Which is to say, it was recently discovered that the Central Children’s Store on Moscow’s Lubyanka Square, having just reopened after years of renovations, was selling plastic toy soldiers clothed in SS uniforms. After all, “Soviet” toy soldiers do need someone to fight against! The Prosecutor’s Office considered the plastic Nazi soldiers to be an insult to war veterans. All sets containing the offending toy soldiers were removed from the shelves. A criminal case was launched against the store in accordance with the article of the Criminal Code of the Russian Federation on “extremism.”

The madness that engulfed a considerable segment of the country’s population in the run-up to the 70th anniversary of the defeat of Nazi Germany is quite understandable.

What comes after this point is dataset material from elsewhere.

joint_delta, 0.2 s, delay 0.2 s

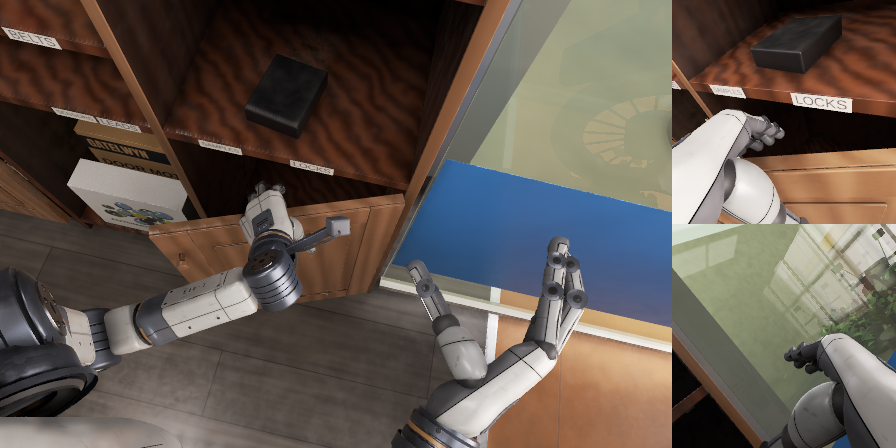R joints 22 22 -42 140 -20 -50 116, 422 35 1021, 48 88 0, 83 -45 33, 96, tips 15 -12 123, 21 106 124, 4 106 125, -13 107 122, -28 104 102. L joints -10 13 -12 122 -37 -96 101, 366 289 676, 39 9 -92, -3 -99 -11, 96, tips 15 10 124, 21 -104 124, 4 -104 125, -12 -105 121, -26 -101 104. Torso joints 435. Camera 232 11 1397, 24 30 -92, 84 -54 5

Authorities at all levels seek to use the military victory as the basis for a national idea, while Russian citizens, being ideologically inexperienced, are merely trying to imitate the authorities—some sincerely, and others as a joke.

The authorities would do well to remember that in Soviet times, numerous jokes about Vasili Ivanovich Chapayev appeared when Soviet television began showing the film Chapayev on a monthly basis. Or that the country was rolling with laughter at jokes about Lenin while the Soviet government was preparing for the celebration of the 100th anniversary of his birth.

They should remember this and stop. They should not turn the victory achieved seventy years ago into a cheap show performed high on patriotic fumes, but should instead find and bury the remains of those killed in that war—remains still scattered throughout the woods and fields—and remember in mournful silence all those who perished.

But they will not stop. They feel no genuine grief, and so the show will go on.